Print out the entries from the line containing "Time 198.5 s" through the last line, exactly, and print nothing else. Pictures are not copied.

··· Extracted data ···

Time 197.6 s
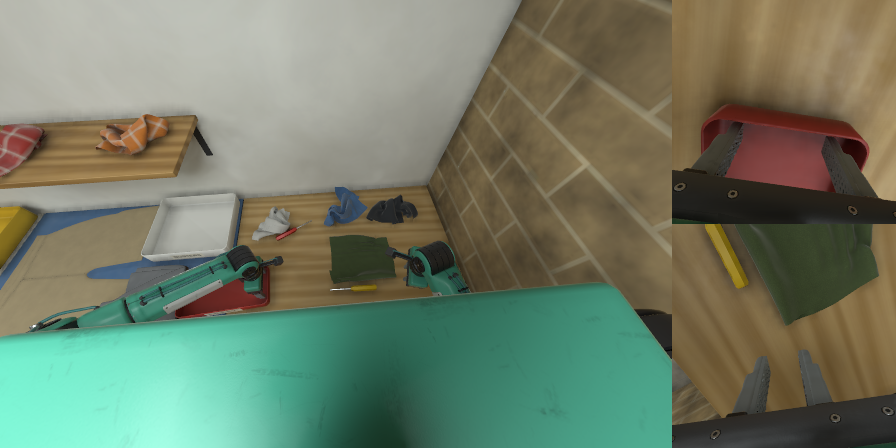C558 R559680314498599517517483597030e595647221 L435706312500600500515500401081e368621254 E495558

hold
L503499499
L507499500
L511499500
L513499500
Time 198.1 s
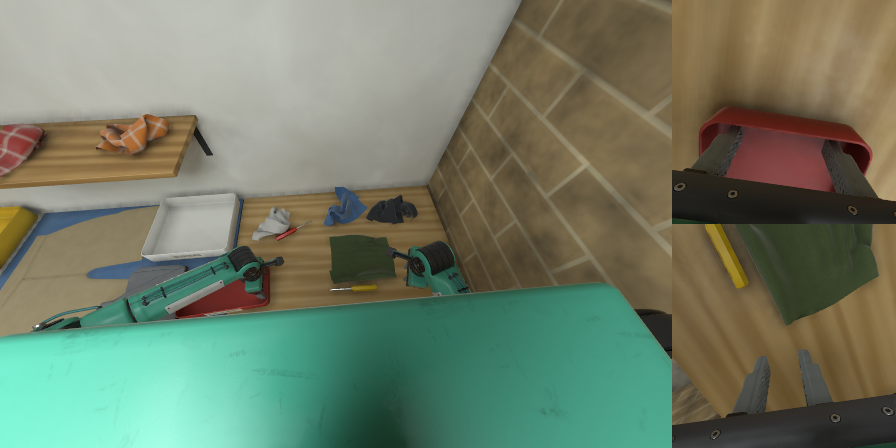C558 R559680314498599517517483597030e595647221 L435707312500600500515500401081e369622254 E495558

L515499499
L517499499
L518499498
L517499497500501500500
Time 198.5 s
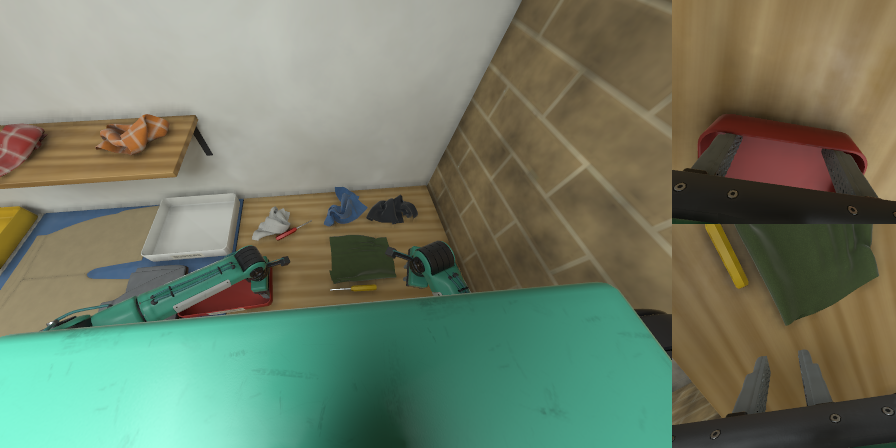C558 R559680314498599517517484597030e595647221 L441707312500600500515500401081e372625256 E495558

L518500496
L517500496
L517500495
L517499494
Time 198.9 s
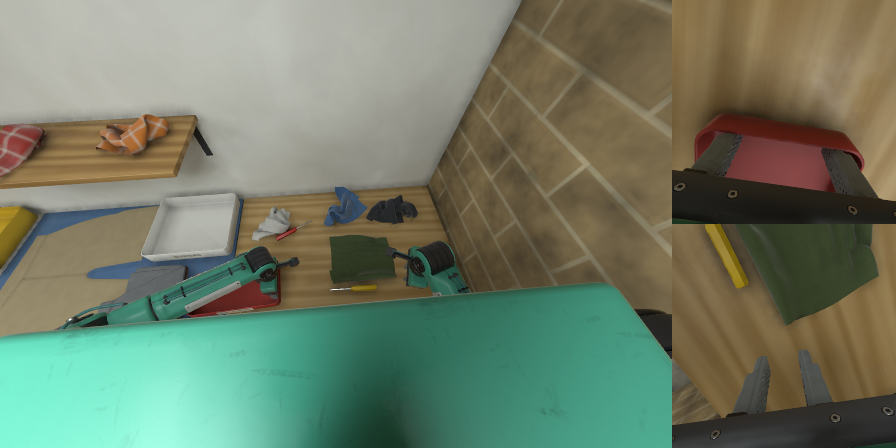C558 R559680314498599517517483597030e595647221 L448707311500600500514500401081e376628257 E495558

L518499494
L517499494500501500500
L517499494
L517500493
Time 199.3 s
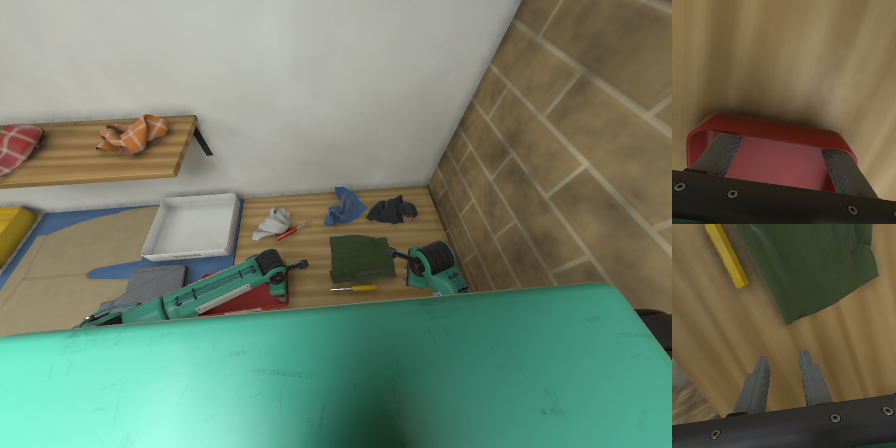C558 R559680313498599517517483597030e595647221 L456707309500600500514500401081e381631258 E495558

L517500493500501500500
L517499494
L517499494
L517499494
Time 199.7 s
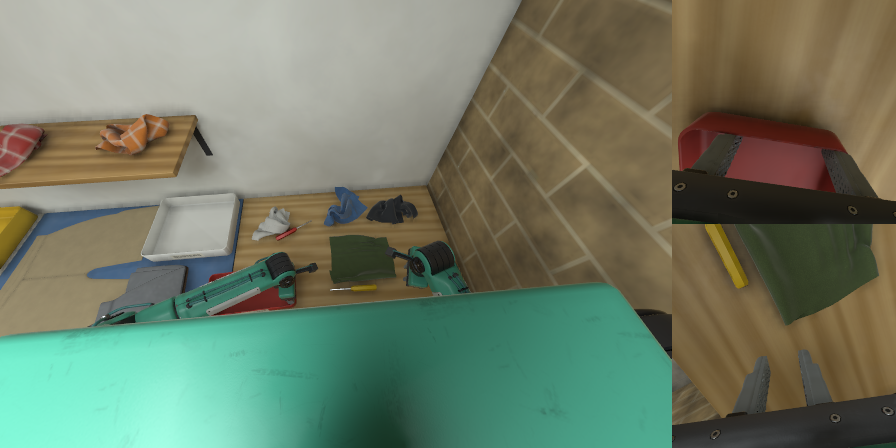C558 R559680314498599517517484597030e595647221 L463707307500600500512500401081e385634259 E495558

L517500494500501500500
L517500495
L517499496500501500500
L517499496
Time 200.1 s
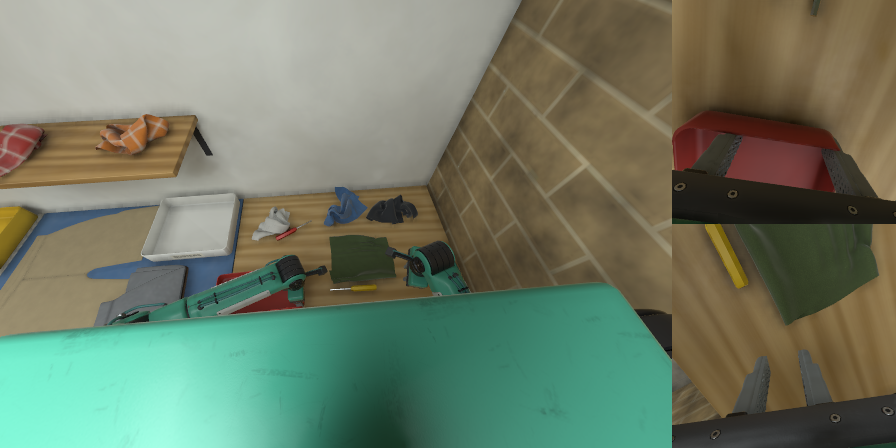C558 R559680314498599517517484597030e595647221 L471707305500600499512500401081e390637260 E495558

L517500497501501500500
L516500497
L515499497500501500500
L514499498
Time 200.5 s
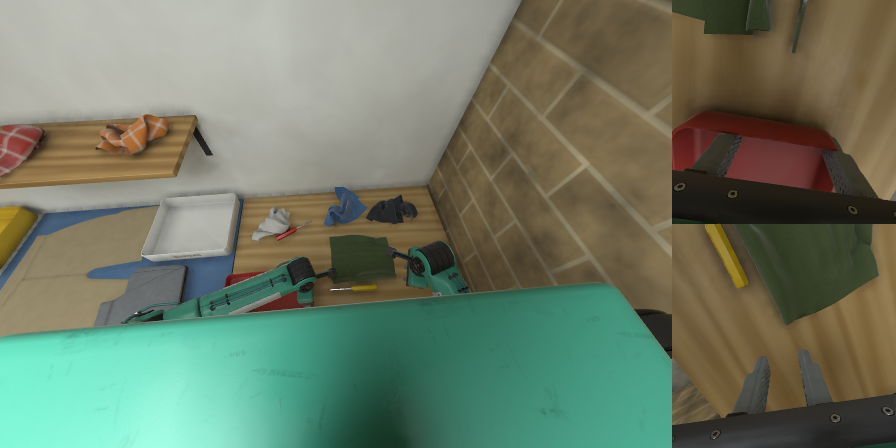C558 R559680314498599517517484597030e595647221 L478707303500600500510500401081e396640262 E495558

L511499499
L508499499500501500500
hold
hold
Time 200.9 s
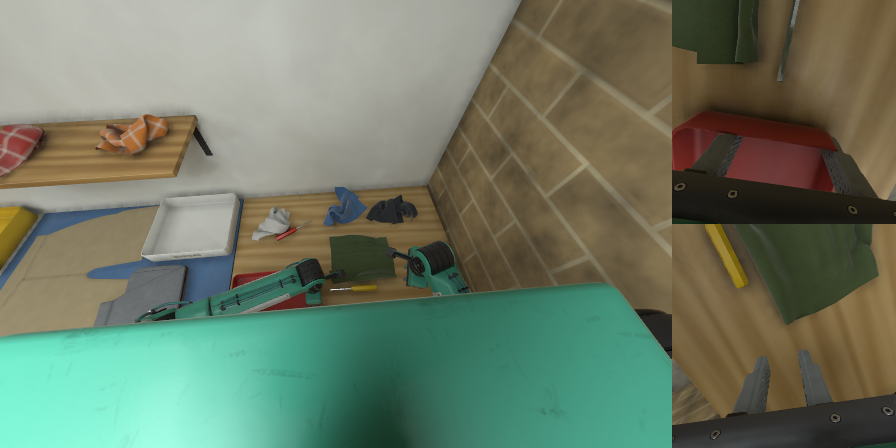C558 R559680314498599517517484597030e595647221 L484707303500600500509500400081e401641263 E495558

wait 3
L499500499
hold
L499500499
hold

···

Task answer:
Time 198.5 s
C558 R559680314498599517517484597030e595647221 L441707312500600500515500401081e372625256 E495558

L518500496
L517500496
L517500495
L517499494
Time 198.9 s
C558 R559680314498599517517483597030e595647221 L448707311500600500514500401081e376628257 E495558

L518499494
L517499494500501500500
L517499494
L517500493
Time 199.3 s
C558 R559680313498599517517483597030e595647221 L456707309500600500514500401081e381631258 E495558

L517500493500501500500
L517499494
L517499494
L517499494
Time 199.7 s
C558 R559680314498599517517484597030e595647221 L463707307500600500512500401081e385634259 E495558

L517500494500501500500
L517500495
L517499496500501500500
L517499496
Time 200.1 s
C558 R559680314498599517517484597030e595647221 L471707305500600499512500401081e390637260 E495558

L517500497501501500500
L516500497
L515499497500501500500
L514499498
Time 200.5 s
C558 R559680314498599517517484597030e595647221 L478707303500600500510500401081e396640262 E495558

L511499499
L508499499500501500500
hold
hold
Time 200.9 s
C558 R559680314498599517517484597030e595647221 L484707303500600500509500400081e401641263 E495558

wait 3
L499500499
hold
L499500499
hold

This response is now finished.